The default of None means a value will be chosen based on n_neighbors.
pruning_degree_multiplier: float (optional, default=1.5)
How aggressively to prune the graph. Since the search graph is undirected
(and thus includes nearest neighbors and reverse nearest neighbors) vertices
can have very high degree -- the graph will be pruned such that no
vertex has degree greater than
``pruning_degree_multiplier * n_neighbors``.
diversify_prob: float (optional, default=1.0)
The search graph get "diversified" by removing potentially unnecessary
edges. This controls the volume of edges removed. A value of 0.0 ensures
that no edges get removed, and larger values result in significantly more
aggressive edge removal. A value of 1.0 will prune all edges that it can.
n_search_trees: int (optional, default=1)
The number of random projection trees to use in initializing searching or
querying.
.. deprecated:: 0.5.5
search_epsilon: float (optional, default=0.1)

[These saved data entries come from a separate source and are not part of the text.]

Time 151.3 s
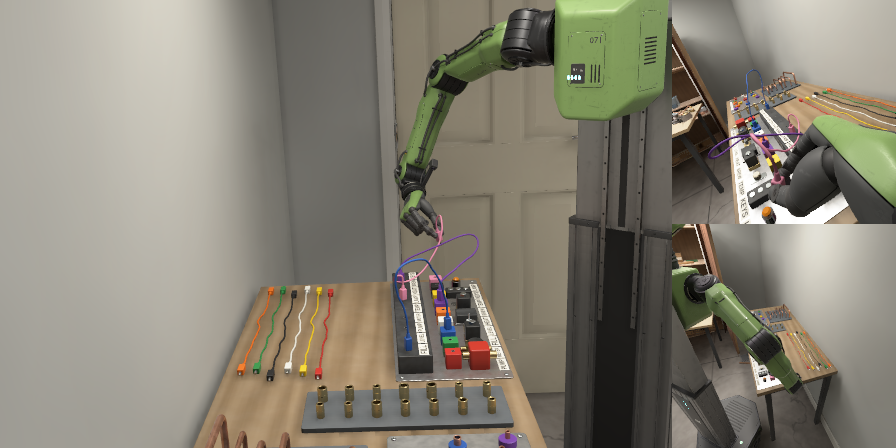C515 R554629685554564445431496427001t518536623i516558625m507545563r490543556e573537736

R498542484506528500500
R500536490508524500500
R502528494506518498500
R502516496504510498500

When searching for nearest neighbors of a query point this values
controls the trade-off between accuracy and search cost. Larger values
produce more accurate nearest neighbor results at larger computational
cost for the search. Values should be in the range 0.0 to 0.5, but
should probably not exceed 0.3 without good reason.
tree_init: bool (optional, default=True)
Whether to use random projection trees for initialization.
random_state: int, RandomState instance or None, optional (default: None)
If int, random_state is the seed used by the random number generator;
If RandomState instance, random_state is the random number generator;
If None, the random number generator is the RandomState instance used
by `np.random`.
n_jobs: int or None (optional, default=None)
The maximum number of parallel threads to be run at a time. If none
this will default to using all the cores available. Note that there is
not perfect parallelism, so at several pints the algorithm will be
single threaded.
low_memory: boolean (optional, default=False)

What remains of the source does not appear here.